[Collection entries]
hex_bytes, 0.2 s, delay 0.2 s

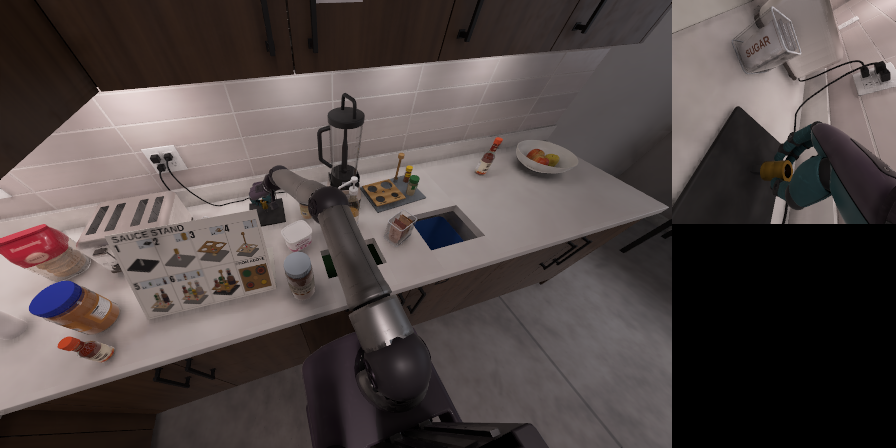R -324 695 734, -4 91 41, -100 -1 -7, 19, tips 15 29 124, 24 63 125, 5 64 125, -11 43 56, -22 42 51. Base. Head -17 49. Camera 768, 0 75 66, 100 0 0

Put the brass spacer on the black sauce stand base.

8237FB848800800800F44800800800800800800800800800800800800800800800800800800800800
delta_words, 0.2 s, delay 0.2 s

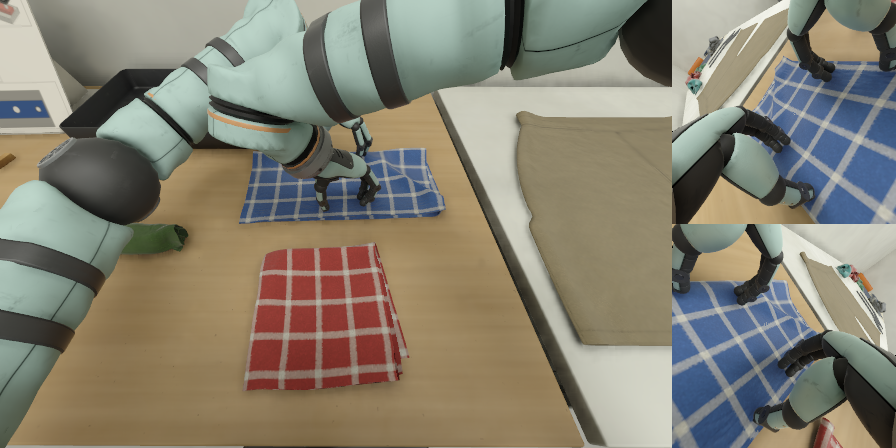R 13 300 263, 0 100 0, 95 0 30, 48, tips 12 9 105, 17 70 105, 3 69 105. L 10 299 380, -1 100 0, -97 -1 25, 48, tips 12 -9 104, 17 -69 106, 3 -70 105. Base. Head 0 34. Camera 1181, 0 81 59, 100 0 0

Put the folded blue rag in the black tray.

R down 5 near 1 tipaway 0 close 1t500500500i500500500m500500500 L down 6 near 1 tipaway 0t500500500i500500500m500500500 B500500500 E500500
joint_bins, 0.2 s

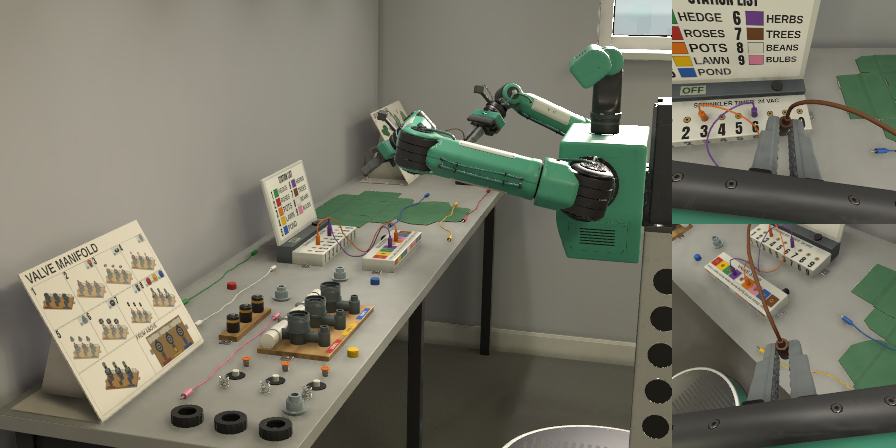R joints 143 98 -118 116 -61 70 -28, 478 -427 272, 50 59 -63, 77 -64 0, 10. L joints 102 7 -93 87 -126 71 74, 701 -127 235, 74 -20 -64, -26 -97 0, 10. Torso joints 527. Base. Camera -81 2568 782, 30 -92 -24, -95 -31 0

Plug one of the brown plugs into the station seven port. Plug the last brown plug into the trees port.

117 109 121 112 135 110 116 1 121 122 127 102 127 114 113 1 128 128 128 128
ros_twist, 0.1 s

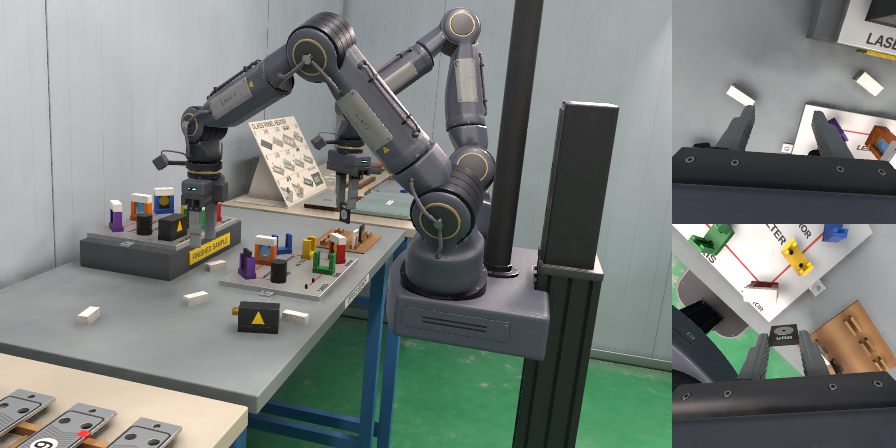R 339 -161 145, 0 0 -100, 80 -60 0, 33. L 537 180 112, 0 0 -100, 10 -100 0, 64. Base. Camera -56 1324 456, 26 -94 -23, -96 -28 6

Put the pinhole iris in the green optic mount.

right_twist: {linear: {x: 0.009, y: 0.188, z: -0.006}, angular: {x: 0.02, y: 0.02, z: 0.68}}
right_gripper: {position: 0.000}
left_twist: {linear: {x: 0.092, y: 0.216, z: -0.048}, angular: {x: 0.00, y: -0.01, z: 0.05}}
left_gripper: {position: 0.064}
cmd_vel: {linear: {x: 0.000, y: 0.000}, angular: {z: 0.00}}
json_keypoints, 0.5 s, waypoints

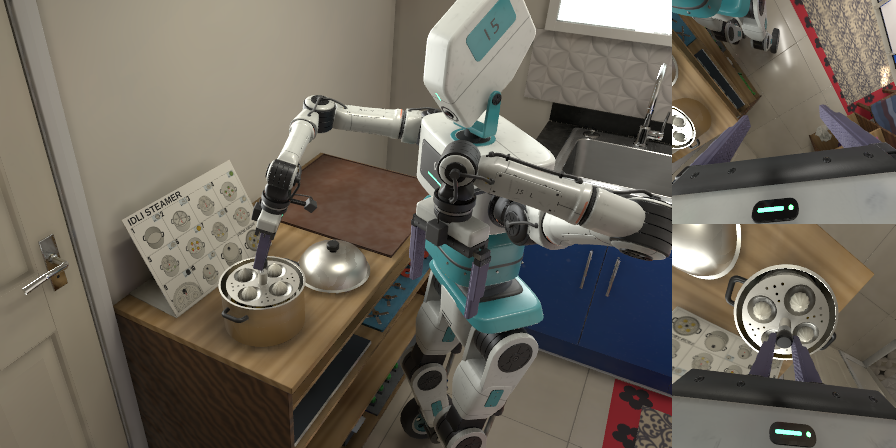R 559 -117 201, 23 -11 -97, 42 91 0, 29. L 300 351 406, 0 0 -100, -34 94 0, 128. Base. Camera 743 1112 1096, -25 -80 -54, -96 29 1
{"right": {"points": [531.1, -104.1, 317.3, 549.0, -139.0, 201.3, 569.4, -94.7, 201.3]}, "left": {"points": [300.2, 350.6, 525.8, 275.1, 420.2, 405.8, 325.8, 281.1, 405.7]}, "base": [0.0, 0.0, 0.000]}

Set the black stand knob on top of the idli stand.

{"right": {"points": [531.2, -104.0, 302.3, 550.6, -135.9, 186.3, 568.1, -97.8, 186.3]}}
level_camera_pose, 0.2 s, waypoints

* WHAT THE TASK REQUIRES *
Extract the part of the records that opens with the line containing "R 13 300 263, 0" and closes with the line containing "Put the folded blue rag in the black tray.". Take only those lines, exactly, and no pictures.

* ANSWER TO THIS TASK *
R 13 300 263, 0 100 0, 95 0 30, 48, tips 12 9 105, 17 70 105, 3 69 105. L 10 299 380, -1 100 0, -97 -1 25, 48, tips 12 -9 104, 17 -69 106, 3 -70 105. Base. Head 0 34. Camera 1181, 0 81 59, 100 0 0

Put the folded blue rag in the black tray.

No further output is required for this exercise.